И здесь речь Иудеев затемнена и, кажется, заключает в себе прикровенную мысль. В самом деле, что опять и в этих словах высказывают они, разумея нечто хотя и человеку подобающее, однако ж горькое, по их намерению? Вот, говорят, хотя и соблюли божественное слово, однако ж умерли Авраам и пророки, а от Тебя мы только что слышали обещание некоторым чего-то большего. Ведь если Ты говоришь, что они не умрут совсем, то без сомнения они выше названных (Авраама и пророков), именно потому, что не умрут. Поэтому скажи же нам, говорят, и ответь нам на такой вопрос: „больше“ ли Сам-то Ты Авраама и пророков, если обещаешься и других сделать больше тех? Неужели не умрёшь Ты, между тем как те умерли, но пребудешь бессмертен, будучи человеком и имея тело от земли? Как бы мог Ты другим дать то, чего Сам не имеешь? Ведь без сомнения умрёшь Ты, как скоро Ты – человек. Если же Ты не больше Авраама и пророков и подвергнешься общей с ними смерти, то и не будешь в состоянии другим дать то благо, какого и у Тебя нет. Подобную этой мысль имеет их двусмысленный вопрос.

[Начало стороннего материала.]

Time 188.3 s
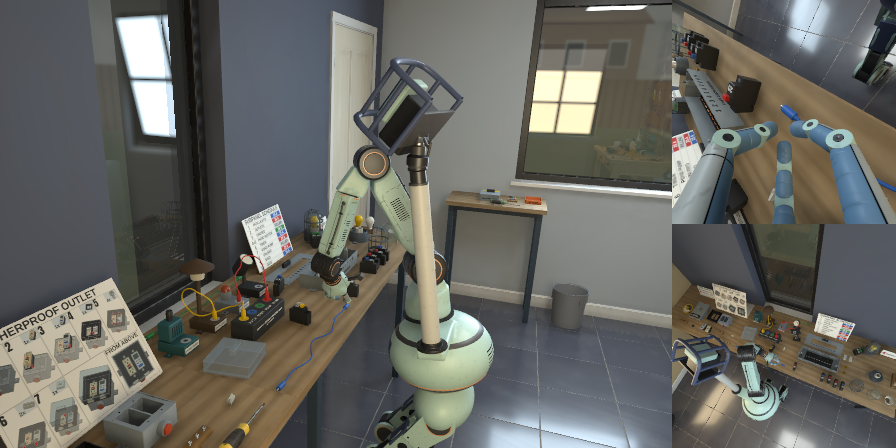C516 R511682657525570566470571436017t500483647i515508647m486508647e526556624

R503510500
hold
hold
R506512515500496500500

И не дивись тому, что ничего большего не думают о Христе. Как уже часто и обстоятельно говорили мы, они считают Его простым человеком и одним из подобных нам, совершенно не зная соединённого с плотью Единородного Бога Слова.

—382—

Поэтому спрашивают: „кем Себя делаешь“, думая поправить по чрезмерному заблуждению своего ума ошибающегося Господа и советуя Ему, как неведущему должного, думать несколько скромнее. Ведь Ты, говорят, не знаешь Своей природы, забыл о Своём человечестве и не довольствуешься данной Тебе от Бога мерой. Кого же в самом деле из Себя делаешь, если обещаешь дать нечто высшее сообщённой от Него (Бога человеку) почести и смело утверждаешь, что совершишь нечто превосходящее Его (Бога) силу? Таким образом они обвиняют Его в богохульстве и уже на подобие змей набрасываются на Него, полагая, что Христос должен подвергнуться справедливому наказанию за то, что Он не чтит меру человечества, но настолько возвеличивается и возвышается, что уносится за пределы присущей Владыке всего славы и попирает честь святых патриархов и пророков. Предлагая этот вопрос: „кем Себя творишь“, коварно вызывают Его на ответ и уже ожидают ясно услышать от Него такой возглас: да, Я больше и Авраама и пророков, хотя эти слова Господа были бы безусловно истинны, поскольку ни в каком сравнении с человечеством не может стоять Бог, превышающий всякую природу, как видимую так и духовную.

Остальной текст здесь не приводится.